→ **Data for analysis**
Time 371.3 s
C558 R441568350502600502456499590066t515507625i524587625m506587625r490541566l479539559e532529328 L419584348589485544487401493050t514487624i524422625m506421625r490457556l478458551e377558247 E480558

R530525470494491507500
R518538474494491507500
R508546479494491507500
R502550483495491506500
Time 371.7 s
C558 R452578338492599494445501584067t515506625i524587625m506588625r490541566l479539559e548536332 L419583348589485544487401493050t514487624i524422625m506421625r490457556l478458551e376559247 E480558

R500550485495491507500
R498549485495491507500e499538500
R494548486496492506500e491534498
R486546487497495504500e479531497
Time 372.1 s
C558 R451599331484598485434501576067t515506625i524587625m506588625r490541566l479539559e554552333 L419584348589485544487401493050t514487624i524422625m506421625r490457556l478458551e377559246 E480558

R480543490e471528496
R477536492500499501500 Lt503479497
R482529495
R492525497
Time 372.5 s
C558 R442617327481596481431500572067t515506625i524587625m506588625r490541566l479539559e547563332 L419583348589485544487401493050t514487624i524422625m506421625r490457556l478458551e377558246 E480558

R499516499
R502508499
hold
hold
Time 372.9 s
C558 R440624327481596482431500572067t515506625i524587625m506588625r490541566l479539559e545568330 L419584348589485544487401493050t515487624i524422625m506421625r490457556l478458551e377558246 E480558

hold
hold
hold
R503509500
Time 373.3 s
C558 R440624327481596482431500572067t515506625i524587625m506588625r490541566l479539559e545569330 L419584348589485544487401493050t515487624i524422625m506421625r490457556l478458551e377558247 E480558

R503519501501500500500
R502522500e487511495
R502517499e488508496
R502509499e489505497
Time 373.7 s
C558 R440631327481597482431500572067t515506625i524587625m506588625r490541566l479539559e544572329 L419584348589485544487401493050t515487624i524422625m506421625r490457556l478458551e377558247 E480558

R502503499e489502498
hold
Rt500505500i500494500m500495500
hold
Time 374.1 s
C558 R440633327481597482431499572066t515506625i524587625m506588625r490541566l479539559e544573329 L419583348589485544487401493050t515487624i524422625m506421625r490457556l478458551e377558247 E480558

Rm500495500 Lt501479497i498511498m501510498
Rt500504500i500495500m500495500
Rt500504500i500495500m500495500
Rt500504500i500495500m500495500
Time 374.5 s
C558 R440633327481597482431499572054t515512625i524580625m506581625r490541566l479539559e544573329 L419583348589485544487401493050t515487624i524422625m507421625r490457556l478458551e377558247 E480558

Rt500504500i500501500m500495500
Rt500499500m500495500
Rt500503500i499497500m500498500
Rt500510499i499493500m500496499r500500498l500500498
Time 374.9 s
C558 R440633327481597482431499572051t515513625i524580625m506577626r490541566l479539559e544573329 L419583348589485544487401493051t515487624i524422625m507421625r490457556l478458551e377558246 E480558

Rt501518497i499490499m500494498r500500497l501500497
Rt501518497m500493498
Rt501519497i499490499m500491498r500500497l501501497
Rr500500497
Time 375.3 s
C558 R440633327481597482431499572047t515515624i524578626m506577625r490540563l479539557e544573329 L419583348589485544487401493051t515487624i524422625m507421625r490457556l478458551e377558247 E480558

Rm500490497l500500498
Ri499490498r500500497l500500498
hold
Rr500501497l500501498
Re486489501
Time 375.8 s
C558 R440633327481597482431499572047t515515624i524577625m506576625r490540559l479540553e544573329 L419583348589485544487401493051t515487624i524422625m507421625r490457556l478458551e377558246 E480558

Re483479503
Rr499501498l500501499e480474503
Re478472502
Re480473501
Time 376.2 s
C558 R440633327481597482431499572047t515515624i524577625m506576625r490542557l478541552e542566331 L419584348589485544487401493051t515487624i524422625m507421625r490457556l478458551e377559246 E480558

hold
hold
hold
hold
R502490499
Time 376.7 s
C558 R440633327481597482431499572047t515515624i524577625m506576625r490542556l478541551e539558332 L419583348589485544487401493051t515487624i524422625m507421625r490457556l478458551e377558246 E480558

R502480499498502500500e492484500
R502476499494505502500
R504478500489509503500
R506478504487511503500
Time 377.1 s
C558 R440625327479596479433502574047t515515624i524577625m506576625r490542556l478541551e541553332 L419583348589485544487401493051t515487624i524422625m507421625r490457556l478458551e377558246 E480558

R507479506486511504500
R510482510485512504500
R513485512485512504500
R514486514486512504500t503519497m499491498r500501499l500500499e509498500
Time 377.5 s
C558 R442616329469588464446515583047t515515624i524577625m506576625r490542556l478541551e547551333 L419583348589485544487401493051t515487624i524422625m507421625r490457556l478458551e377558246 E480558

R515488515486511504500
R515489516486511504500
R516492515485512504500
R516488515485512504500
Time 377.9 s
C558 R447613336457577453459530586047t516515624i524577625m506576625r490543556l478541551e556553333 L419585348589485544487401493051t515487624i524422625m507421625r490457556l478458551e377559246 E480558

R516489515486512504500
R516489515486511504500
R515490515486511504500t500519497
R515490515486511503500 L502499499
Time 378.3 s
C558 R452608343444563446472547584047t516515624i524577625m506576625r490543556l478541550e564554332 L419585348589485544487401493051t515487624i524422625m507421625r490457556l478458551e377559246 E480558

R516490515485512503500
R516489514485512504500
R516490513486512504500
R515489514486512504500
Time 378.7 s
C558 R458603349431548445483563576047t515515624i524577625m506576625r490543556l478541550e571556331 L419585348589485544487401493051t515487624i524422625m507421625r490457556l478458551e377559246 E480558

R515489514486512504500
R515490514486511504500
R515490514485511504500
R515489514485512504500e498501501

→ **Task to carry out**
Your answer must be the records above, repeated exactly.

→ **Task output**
Time 371.3 s
C558 R441568350502600502456499590066t515507625i524587625m506587625r490541566l479539559e532529328 L419584348589485544487401493050t514487624i524422625m506421625r490457556l478458551e377558247 E480558

R530525470494491507500
R518538474494491507500
R508546479494491507500
R502550483495491506500
Time 371.7 s
C558 R452578338492599494445501584067t515506625i524587625m506588625r490541566l479539559e548536332 L419583348589485544487401493050t514487624i524422625m506421625r490457556l478458551e376559247 E480558

R500550485495491507500
R498549485495491507500e499538500
R494548486496492506500e491534498
R486546487497495504500e479531497
Time 372.1 s
C558 R451599331484598485434501576067t515506625i524587625m506588625r490541566l479539559e554552333 L419584348589485544487401493050t514487624i524422625m506421625r490457556l478458551e377559246 E480558

R480543490e471528496
R477536492500499501500 Lt503479497
R482529495
R492525497
Time 372.5 s
C558 R442617327481596481431500572067t515506625i524587625m506588625r490541566l479539559e547563332 L419583348589485544487401493050t514487624i524422625m506421625r490457556l478458551e377558246 E480558

R499516499
R502508499
hold
hold
Time 372.9 s
C558 R440624327481596482431500572067t515506625i524587625m506588625r490541566l479539559e545568330 L419584348589485544487401493050t515487624i524422625m506421625r490457556l478458551e377558246 E480558

hold
hold
hold
R503509500
Time 373.3 s
C558 R440624327481596482431500572067t515506625i524587625m506588625r490541566l479539559e545569330 L419584348589485544487401493050t515487624i524422625m506421625r490457556l478458551e377558247 E480558

R503519501501500500500
R502522500e487511495
R502517499e488508496
R502509499e489505497
Time 373.7 s
C558 R440631327481597482431500572067t515506625i524587625m506588625r490541566l479539559e544572329 L419584348589485544487401493050t515487624i524422625m506421625r490457556l478458551e377558247 E480558

R502503499e489502498
hold
Rt500505500i500494500m500495500
hold
Time 374.1 s
C558 R440633327481597482431499572066t515506625i524587625m506588625r490541566l479539559e544573329 L419583348589485544487401493050t515487624i524422625m506421625r490457556l478458551e377558247 E480558

Rm500495500 Lt501479497i498511498m501510498
Rt500504500i500495500m500495500
Rt500504500i500495500m500495500
Rt500504500i500495500m500495500
Time 374.5 s
C558 R440633327481597482431499572054t515512625i524580625m506581625r490541566l479539559e544573329 L419583348589485544487401493050t515487624i524422625m507421625r490457556l478458551e377558247 E480558

Rt500504500i500501500m500495500
Rt500499500m500495500
Rt500503500i499497500m500498500
Rt500510499i499493500m500496499r500500498l500500498
Time 374.9 s
C558 R440633327481597482431499572051t515513625i524580625m506577626r490541566l479539559e544573329 L419583348589485544487401493051t515487624i524422625m507421625r490457556l478458551e377558246 E480558

Rt501518497i499490499m500494498r500500497l501500497
Rt501518497m500493498
Rt501519497i499490499m500491498r500500497l501501497
Rr500500497
Time 375.3 s
C558 R440633327481597482431499572047t515515624i524578626m506577625r490540563l479539557e544573329 L419583348589485544487401493051t515487624i524422625m507421625r490457556l478458551e377558247 E480558

Rm500490497l500500498
Ri499490498r500500497l500500498
hold
Rr500501497l500501498
Re486489501
Time 375.8 s
C558 R440633327481597482431499572047t515515624i524577625m506576625r490540559l479540553e544573329 L419583348589485544487401493051t515487624i524422625m507421625r490457556l478458551e377558246 E480558

Re483479503
Rr499501498l500501499e480474503
Re478472502
Re480473501
Time 376.2 s
C558 R440633327481597482431499572047t515515624i524577625m506576625r490542557l478541552e542566331 L419584348589485544487401493051t515487624i524422625m507421625r490457556l478458551e377559246 E480558

hold
hold
hold
hold
R502490499
Time 376.7 s
C558 R440633327481597482431499572047t515515624i524577625m506576625r490542556l478541551e539558332 L419583348589485544487401493051t515487624i524422625m507421625r490457556l478458551e377558246 E480558

R502480499498502500500e492484500
R502476499494505502500
R504478500489509503500
R506478504487511503500
Time 377.1 s
C558 R440625327479596479433502574047t515515624i524577625m506576625r490542556l478541551e541553332 L419583348589485544487401493051t515487624i524422625m507421625r490457556l478458551e377558246 E480558

R507479506486511504500
R510482510485512504500
R513485512485512504500
R514486514486512504500t503519497m499491498r500501499l500500499e509498500
Time 377.5 s
C558 R442616329469588464446515583047t515515624i524577625m506576625r490542556l478541551e547551333 L419583348589485544487401493051t515487624i524422625m507421625r490457556l478458551e377558246 E480558

R515488515486511504500
R515489516486511504500
R516492515485512504500
R516488515485512504500
Time 377.9 s
C558 R447613336457577453459530586047t516515624i524577625m506576625r490543556l478541551e556553333 L419585348589485544487401493051t515487624i524422625m507421625r490457556l478458551e377559246 E480558

R516489515486512504500
R516489515486511504500
R515490515486511504500t500519497
R515490515486511503500 L502499499
Time 378.3 s
C558 R452608343444563446472547584047t516515624i524577625m506576625r490543556l478541550e564554332 L419585348589485544487401493051t515487624i524422625m507421625r490457556l478458551e377559246 E480558

R516490515485512503500
R516489514485512504500
R516490513486512504500
R515489514486512504500
Time 378.7 s
C558 R458603349431548445483563576047t515515624i524577625m506576625r490543556l478541550e571556331 L419585348589485544487401493051t515487624i524422625m507421625r490457556l478458551e377559246 E480558

R515489514486512504500
R515490514486511504500
R515490514485511504500
R515489514485512504500e498501501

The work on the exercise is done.